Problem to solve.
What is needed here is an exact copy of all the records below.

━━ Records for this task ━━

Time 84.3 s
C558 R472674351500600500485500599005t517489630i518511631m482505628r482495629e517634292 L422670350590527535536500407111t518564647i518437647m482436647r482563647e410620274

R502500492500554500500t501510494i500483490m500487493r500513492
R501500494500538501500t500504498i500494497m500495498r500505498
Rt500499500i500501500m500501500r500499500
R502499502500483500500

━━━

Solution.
Time 84.3 s
C558 R472674351500600500485500599005t517489630i518511631m482505628r482495629e517634292 L422670350590527535536500407111t518564647i518437647m482436647r482563647e410620274

R502500492500554500500t501510494i500483490m500487493r500513492
R501500494500538501500t500504498i500494497m500495498r500505498
Rt500499500i500501500m500501500r500499500
R502499502500483500500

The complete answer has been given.